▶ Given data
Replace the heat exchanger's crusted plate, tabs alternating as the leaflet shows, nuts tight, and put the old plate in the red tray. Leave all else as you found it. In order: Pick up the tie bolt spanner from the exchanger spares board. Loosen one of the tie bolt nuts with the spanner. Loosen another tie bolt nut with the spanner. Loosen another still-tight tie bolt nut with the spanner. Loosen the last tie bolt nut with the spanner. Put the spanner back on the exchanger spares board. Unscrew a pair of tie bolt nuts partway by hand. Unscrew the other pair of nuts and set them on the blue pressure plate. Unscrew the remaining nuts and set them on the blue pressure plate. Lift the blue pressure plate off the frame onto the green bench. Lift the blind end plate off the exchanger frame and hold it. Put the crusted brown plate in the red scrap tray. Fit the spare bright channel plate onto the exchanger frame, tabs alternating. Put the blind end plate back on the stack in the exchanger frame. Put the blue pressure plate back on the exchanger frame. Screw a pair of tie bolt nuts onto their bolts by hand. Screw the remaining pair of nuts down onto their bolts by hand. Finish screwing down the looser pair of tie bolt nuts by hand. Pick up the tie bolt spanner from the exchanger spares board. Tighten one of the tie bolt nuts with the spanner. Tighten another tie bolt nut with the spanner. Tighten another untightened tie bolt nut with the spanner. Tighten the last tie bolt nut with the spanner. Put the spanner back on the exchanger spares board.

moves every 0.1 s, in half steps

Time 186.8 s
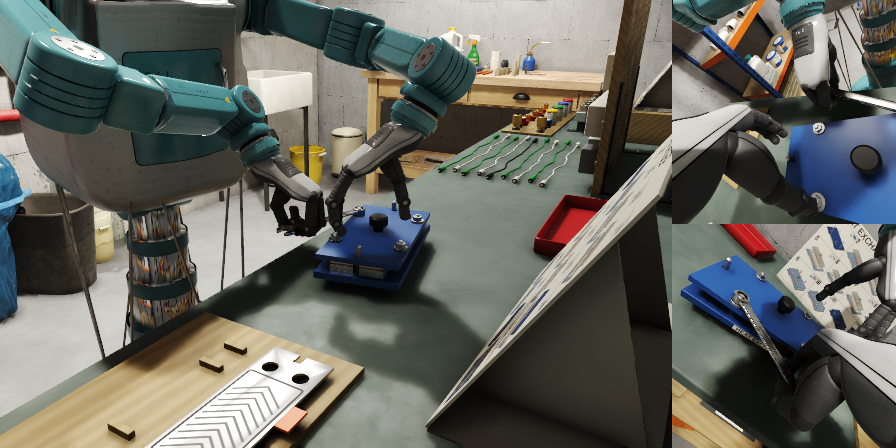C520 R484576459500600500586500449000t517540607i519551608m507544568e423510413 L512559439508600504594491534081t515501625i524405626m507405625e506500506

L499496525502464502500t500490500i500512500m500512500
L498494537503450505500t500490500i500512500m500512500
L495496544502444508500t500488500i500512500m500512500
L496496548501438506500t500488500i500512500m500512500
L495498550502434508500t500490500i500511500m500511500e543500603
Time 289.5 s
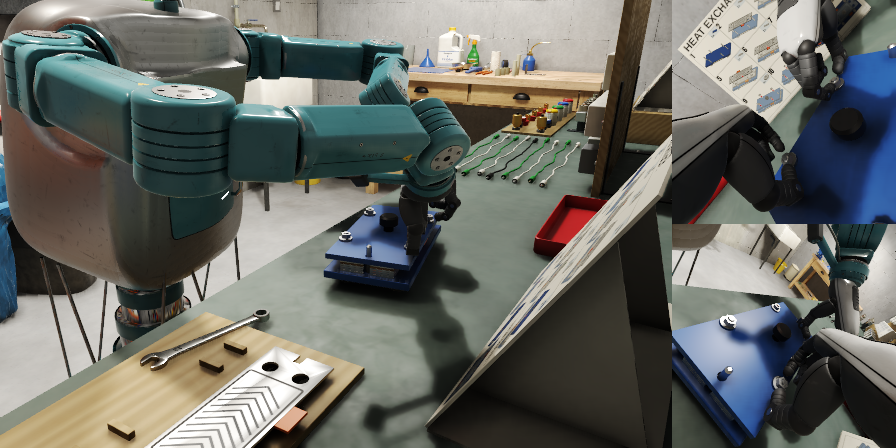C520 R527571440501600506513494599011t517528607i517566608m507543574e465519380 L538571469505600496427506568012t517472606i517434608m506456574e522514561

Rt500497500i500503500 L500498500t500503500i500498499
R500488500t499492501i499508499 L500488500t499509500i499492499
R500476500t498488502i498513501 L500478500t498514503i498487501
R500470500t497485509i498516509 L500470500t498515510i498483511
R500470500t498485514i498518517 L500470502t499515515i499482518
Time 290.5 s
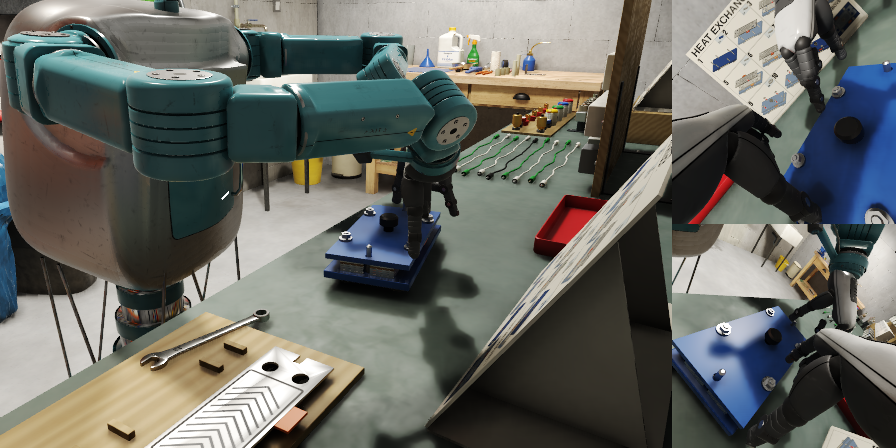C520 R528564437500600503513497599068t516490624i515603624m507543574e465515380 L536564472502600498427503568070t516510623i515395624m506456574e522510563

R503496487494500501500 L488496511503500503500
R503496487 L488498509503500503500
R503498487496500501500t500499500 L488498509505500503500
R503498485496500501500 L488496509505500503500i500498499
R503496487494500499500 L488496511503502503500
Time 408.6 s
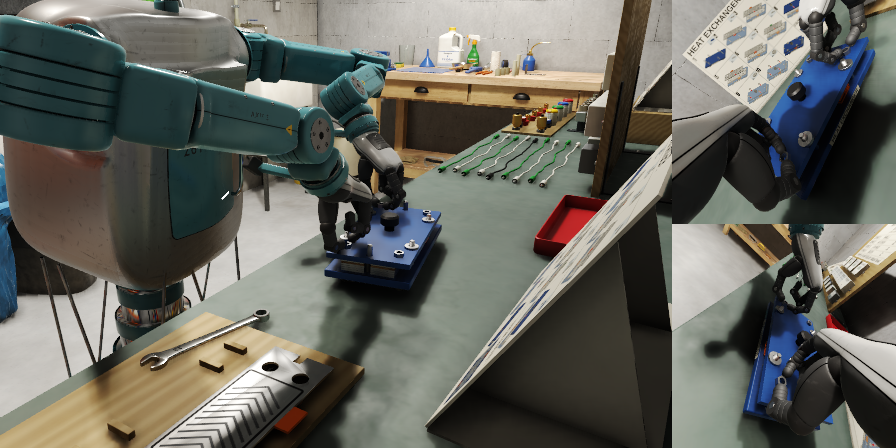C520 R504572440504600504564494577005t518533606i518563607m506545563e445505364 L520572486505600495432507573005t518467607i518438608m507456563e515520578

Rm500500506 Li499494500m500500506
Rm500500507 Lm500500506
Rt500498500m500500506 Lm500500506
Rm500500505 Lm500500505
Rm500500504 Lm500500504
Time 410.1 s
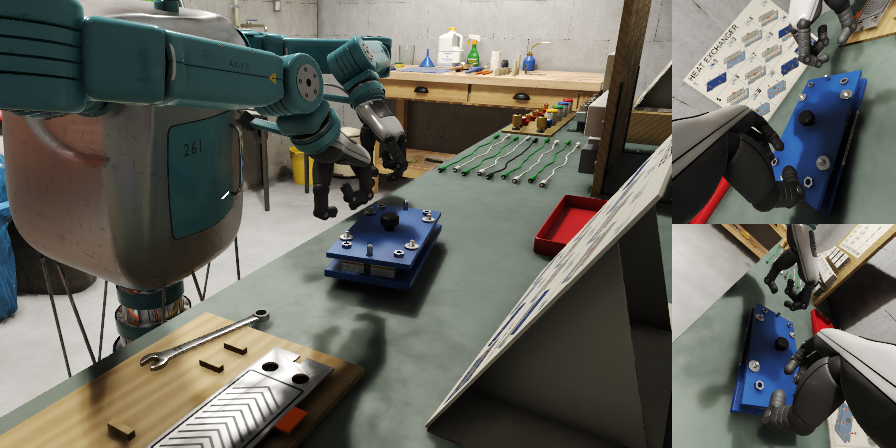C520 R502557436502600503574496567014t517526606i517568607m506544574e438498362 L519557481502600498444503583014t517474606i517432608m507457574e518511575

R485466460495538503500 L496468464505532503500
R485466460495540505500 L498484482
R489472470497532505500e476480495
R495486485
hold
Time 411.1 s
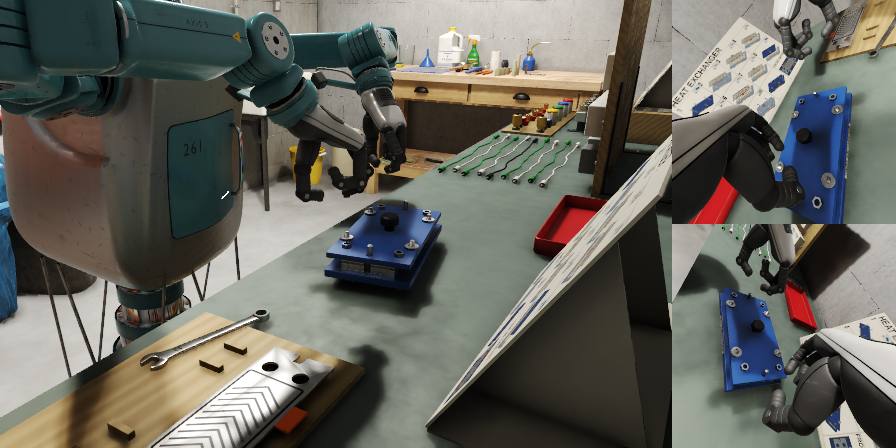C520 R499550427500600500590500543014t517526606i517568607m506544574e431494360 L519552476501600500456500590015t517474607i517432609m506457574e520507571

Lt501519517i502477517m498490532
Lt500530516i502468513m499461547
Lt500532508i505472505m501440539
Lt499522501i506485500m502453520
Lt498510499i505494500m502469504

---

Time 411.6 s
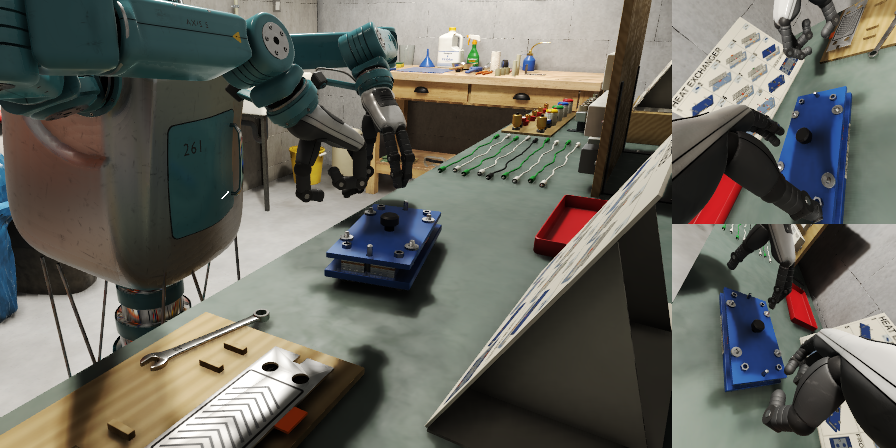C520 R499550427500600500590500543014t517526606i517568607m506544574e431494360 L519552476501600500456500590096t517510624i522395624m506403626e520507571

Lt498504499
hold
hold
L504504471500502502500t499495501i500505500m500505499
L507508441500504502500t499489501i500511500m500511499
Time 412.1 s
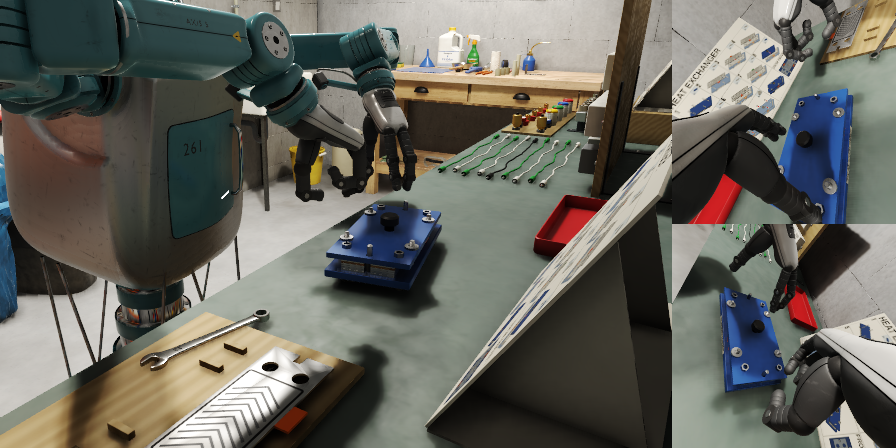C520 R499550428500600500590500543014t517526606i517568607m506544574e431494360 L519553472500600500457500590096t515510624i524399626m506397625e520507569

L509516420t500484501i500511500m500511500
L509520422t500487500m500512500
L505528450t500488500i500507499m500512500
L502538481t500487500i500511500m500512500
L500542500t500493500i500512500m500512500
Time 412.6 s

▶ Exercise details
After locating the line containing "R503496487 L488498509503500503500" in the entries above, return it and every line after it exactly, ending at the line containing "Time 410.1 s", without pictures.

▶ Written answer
R503496487 L488498509503500503500
R503498487496500501500t500499500 L488498509505500503500
R503498485496500501500 L488496509505500503500i500498499
R503496487494500499500 L488496511503502503500
Time 408.6 s
C520 R504572440504600504564494577005t518533606i518563607m506545563e445505364 L520572486505600495432507573005t518467607i518438608m507456563e515520578

Rm500500506 Li499494500m500500506
Rm500500507 Lm500500506
Rt500498500m500500506 Lm500500506
Rm500500505 Lm500500505
Rm500500504 Lm500500504
Time 410.1 s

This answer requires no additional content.